The Python SDK includes a class for parsing the POST content into a convenient object,
called InboundEmailMessage (in the google.appengine.api.mail package). It takes the
multipart MIME data (the POST body) as an argument to its constructor. Here’s an
example using the webapp framework:
     from google.appengine.api import mail
     from google.appengine.ext import webapp
     from google.appengine.ext.webapp.util import run_wsgi_app

     class IncomingMailHandler(webapp.RequestHandler):
         def post(self):
             message = mail.InboundEmailMessage(self.request.body)
             # sender = message.sender
             # recipients = message.to
             # body = list(message.bodies(content_type='text/plain'))[0]
             # ...

     application = webapp.WSGIApplication([('/_ah/mail/.+', IncomingMailHandler)],
                                          debug=True)

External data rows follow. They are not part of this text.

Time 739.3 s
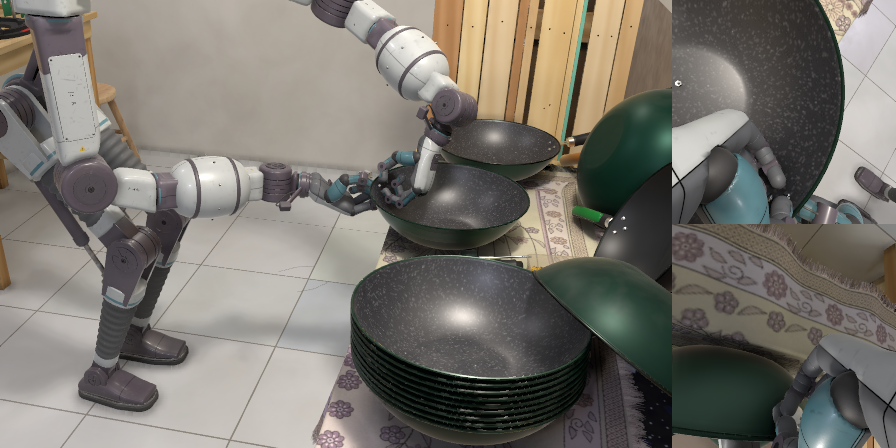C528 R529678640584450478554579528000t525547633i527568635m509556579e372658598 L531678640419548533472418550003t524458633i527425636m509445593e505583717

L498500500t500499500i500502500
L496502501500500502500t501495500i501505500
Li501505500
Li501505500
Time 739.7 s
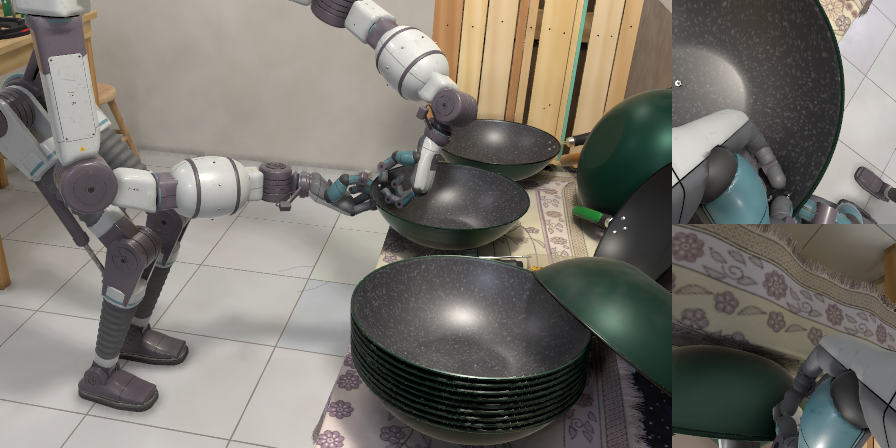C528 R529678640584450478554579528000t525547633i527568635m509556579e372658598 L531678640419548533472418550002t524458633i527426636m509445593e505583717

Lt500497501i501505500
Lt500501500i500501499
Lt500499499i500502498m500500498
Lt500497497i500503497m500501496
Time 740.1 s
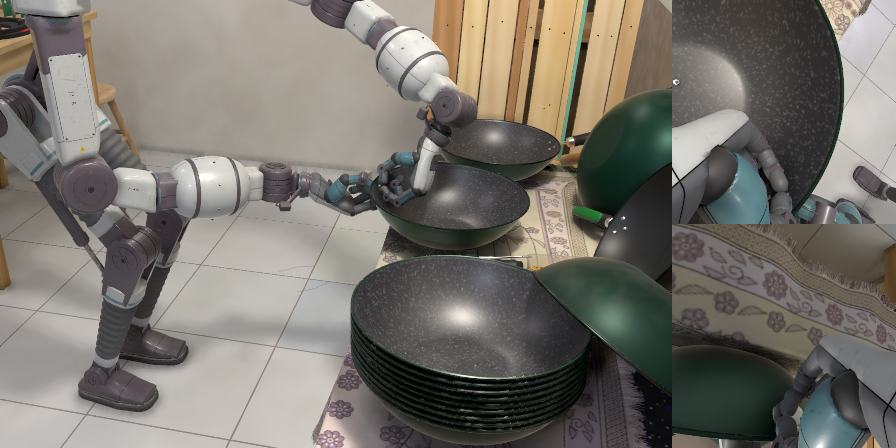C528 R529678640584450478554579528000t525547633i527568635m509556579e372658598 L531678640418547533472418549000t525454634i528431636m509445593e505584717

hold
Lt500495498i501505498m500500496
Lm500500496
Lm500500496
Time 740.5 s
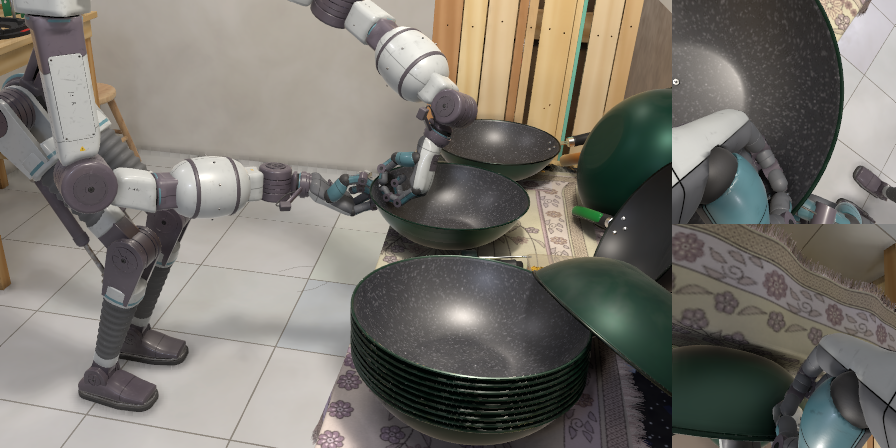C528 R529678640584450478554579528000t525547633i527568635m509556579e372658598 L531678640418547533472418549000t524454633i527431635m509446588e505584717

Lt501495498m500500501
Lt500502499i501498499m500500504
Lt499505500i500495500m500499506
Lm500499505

264 | Chapter 11: Sending and Receiving Mail and Instant Messages
def main():
          run_wsgi_app(application)

      if __name__ == '__main__':
          main()

The InboundEmailMessage object includes attributes for the fields of the message, similar
to EmailMessage. sender is the sender’s email address, possibly with a displayable name
in the standard format (Mr. Sender <sender@example.com>). to is a list of primary
recipient addresses, and cc is a list of secondary recipients. (There is no bcc on an
incoming message, because blind-carbon-copied recipients are not included in the
message content.) subject is the message’s subject.
The InboundEmailMessage object may have more than one message body: an HTML
body and a plain-text body. You can iterate over the MIME multipart parts of the types
text/html and text/plain using the bodies() method. Without arguments, this method
returns an iterator that returns the HTML parts first, then the plain-text parts. You can
limit the parts returned to just the HTML or plain-text parts by setting the
content_type parameter. For example, to get just the plain-text bodies:
      for text_body in message.bodies(content_type='text/plain'):
          # ...

In the example earlier, we extracted the first plain-text body by passing the iterator to
the list() type, then indexing its first argument (which assumes one exists):
      text = list(message.bodies(content_type='text/plain'))[0]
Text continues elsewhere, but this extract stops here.